Like many of you, our family welcomes in the New Year with “Auld Lang Syne.”  It’s an old Scotch tune, with words passed down orally, and recorded by my favorite historical poet, Robert Burns, back in the 1700s.  (I’m Scottish, so there’s a bond here.) “Auld Lang Syne,” literally means “old long ago,” or simply, “the good old days.”  Did you know this song is sung at the stroke of midnight in almost every English-speaking country in the world to bring in the New Year?

I can look back over many years of memorable New Year’s Eve celebrations.  In recent years, my wife and I have joined a gathering of family and friends in New Orleans at a French Quarter restaurant.  After dinner, we make a stop at St. Louis Cathedral for a blessing of the New Year. Then it’s off to join the masses for the New Year’s countdown to midnight in Jackson Square.
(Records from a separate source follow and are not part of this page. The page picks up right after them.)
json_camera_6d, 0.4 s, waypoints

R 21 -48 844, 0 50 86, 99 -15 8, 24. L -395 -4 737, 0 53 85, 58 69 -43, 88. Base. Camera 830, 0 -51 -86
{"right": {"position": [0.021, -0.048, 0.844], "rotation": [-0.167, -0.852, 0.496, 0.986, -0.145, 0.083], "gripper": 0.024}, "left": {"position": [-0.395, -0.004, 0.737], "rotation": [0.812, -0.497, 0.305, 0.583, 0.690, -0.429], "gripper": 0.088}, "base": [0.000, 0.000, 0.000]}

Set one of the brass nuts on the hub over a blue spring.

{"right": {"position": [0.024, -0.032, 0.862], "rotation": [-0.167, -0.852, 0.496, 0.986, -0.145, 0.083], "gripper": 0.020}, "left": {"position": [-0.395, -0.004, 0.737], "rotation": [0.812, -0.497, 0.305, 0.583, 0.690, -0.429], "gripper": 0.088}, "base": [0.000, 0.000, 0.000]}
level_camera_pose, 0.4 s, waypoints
When my daughters were quite young, we spent a number of New Year holidays at a family camp on Davis Island, in the middle of the Mississippi River some 30 miles below Vicksburg.  On several occasions, the only people there were my family and Bishop Charles P. Greco, who was the Catholic Bishop for central and north Louisiana.  Bishop Greco had baptized all three of my daughters, and had been a family friend for years. 
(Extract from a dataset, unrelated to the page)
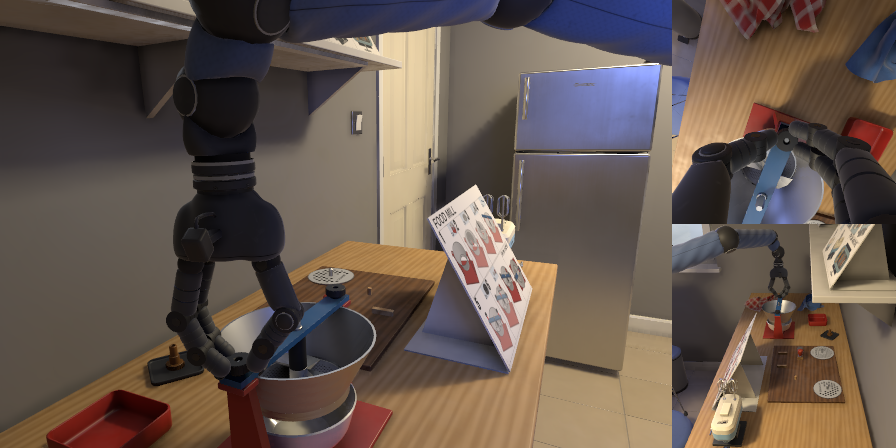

On many a cold and rainy morning, the handful of us at the camp would rise before dawn for the Bishop to conduct a New Year’s Mass.  Now, I’m not a Catholic, but he treated me as one of his own.

New Year’s Day means lots of football, but I also put on my chef’s apron.  I’m well regarded in the kitchen around my household, if I say so myself, for cooking up black-eyed peas as well as cabbage and corn bread.   And don’t bet I won’t find the dime in the peas.  After all, I’m going to put it there.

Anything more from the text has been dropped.